Tuesday, December 29, 2020

With Foreign Travel Blocked, Many Russians Feel Trapped ‘in a Prison, Albeit a More Comfortable One’

Paul Goble

            Staunton, December 27 – Russians who grew up in Soviet times when foreign travel was impossible for most have had a sense of déjà vu with the restrictions on such visits that the pandemic has imposed, while young Russians simply feel cut off and angry because they expect to be able to move about the world at will.

            The Lenta news agency interviewed four Russians about their feelings of loss because of these new travel bans (lenta.ru/articles/2020/12/27/granici/ ).  Olga Babkina, 74, says everyone is unhappy that the borders have been closed but adds that her generation, because of its experience, has been less upset than younger Russians are.

            When borders opened after Soviet times and her income permitted it, she says, she visited more than 30 countries and would like to see more. But with the pandemic, her most immediate concern was whether she would be able to visit her granddaughter who was studying in Canada. Fortunately, the young woman was able to return home on one of the last flights.

            Babkina says that the closing of the borders has driven her to become a regular user of the Internet and especially of Instagram as she seeks to find out new information about various places and maintain ties with people she has met. “In general,” she says, “we have gone into Instagram and now we cannot get out of it.”

            She continues by saying that she is travelling more to various parts of Russia but very much wants the borders to be reopened so she can travel abroad, to Italy, Spain and Portugal in the first instance.

            Tatyana Golubitskaya, an animal trainer for a circus who is 52, has seen most of Russia and therefore has less interest in substituting domestic travel at a time when foreign travel has become difficult or impossible. She says that the restrictions have only made her and others like her want to travel more.

            Golubitskaya does say that the closing of the borders has had one very positive development: It is now possible for her to visit parts of Russia without so many foreigners being present. “I would use this chance” as much as possible, she says. Eventually, the borders will reopen; and it will close as well.
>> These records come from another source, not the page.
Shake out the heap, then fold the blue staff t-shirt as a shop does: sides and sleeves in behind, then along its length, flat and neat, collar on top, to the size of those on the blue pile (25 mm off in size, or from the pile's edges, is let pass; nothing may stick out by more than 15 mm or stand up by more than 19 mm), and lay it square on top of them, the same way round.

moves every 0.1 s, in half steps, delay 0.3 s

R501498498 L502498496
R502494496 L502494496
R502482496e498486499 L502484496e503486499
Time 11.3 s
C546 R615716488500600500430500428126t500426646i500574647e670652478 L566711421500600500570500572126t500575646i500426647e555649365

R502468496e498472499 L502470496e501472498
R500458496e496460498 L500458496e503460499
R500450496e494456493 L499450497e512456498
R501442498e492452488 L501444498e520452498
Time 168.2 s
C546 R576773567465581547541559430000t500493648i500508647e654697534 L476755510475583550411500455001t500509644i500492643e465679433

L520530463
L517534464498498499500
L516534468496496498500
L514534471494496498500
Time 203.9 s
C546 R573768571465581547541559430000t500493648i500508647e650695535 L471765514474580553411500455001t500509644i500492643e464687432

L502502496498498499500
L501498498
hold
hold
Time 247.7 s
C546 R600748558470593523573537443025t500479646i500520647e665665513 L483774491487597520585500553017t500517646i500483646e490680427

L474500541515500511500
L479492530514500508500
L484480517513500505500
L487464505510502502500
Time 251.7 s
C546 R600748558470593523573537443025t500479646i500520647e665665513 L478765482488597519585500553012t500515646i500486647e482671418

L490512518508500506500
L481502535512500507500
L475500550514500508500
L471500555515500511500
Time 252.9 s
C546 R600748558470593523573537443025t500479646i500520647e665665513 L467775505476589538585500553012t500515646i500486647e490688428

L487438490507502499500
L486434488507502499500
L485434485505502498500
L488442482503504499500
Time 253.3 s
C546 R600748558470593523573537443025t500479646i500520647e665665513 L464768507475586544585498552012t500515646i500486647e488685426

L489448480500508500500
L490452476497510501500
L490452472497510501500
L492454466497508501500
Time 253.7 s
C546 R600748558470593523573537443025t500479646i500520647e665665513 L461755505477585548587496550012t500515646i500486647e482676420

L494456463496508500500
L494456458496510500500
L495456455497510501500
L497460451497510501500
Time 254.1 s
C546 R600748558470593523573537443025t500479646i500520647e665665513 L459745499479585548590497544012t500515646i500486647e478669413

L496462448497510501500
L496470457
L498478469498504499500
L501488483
            She argues that the Kremlin has done the right thing by closing the borders and suggests that this has had an impact on her future travel plans. She now wants to go only to friendly countries and in no case to the United States because she has no desire to leave Russian money there.

            Kayli Akulenko, 28, says she has visited 120 countries and that the experience has changed her by making her aware of the diversity of the world. “I do not plan to return to my former way of life” and will travel again as soon as that becomes possible, she says. For the moment, she will travel around Russia.

            And Polina Chekh, 24, says that “sitting at home is fine but only for one month a year.” The rest of the time, she says, she wants to travel. And when that chance is foreclosed, people want it even more because it become a kind of “forbidden fruit.”  Russians like to travel and distances that would put others off have no effect on them.

            While waiting for international borders to reopen, Chekh says, she plans to go to Murmansk to see the northern lights and has been tracking magnetic storms to know when it will be best to go and then to Lake Baikal because seeing it in the winter must be striking. Beyond that, she has no particular plans.